En estas cuestiones horizontales voy pensando al rebasar el azul de La Bañeza y el blanco de Benavente.
Todo está tal y como lo dejé la última vez que pasé por aquí. El desguace de maquinaria pesada sigue lleno de máquinas herrumbrosas y su poderosa presencia me sigue atrayendo como un imán. Me resisto pero sé que un día tendré que parar y pasearme entre estas moles oxidadas. Han cerrado, hace años, el puticlub de la Nacional VI, aquel que decían, era el más grande de Europa. El edificio está en venta. Se ve que todos los placeres tienen un límite de tiempo. O que los placeres cambian con el tiempo.
Me asalta un subidón de adrenalina de tanto mirar el horizonte y grito dentro del casco hasta quedar afónico. En un par de horizontes llegaré a Motauros, volveré a la realidad cotidiana al posar el pié en tierra y bajarme de la moto. Mientras tanto, seguiré gritándole al horizonte de Castilla.

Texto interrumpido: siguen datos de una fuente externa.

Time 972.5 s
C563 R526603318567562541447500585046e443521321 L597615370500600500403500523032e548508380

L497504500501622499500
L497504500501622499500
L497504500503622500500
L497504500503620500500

Para Martín Varela, que me pidió que escribiera algo.
Recuerdo esas reflexiones… «en grandas mi horizonte tiene 4 kilometros. Es llegar a la Bañeza, donde el horizonte se estiende kilometros y kilometros y… siento eso dentro de mi….» gran noche de motauros, excelente crónica
Muy buen relato, bien escrito y entretenido, y como yo sabes que te aprecio, te voy a decir algo: veo que desde las montañas en las que vives, añoras los horizontes castellanos, piensa que estos de poco sirven (los horizontes), ya que cuando los recorres, en su extremo mas alejado, y al final del camino, llegas a las montañas, y ahí es dónde empieza todo, fatín.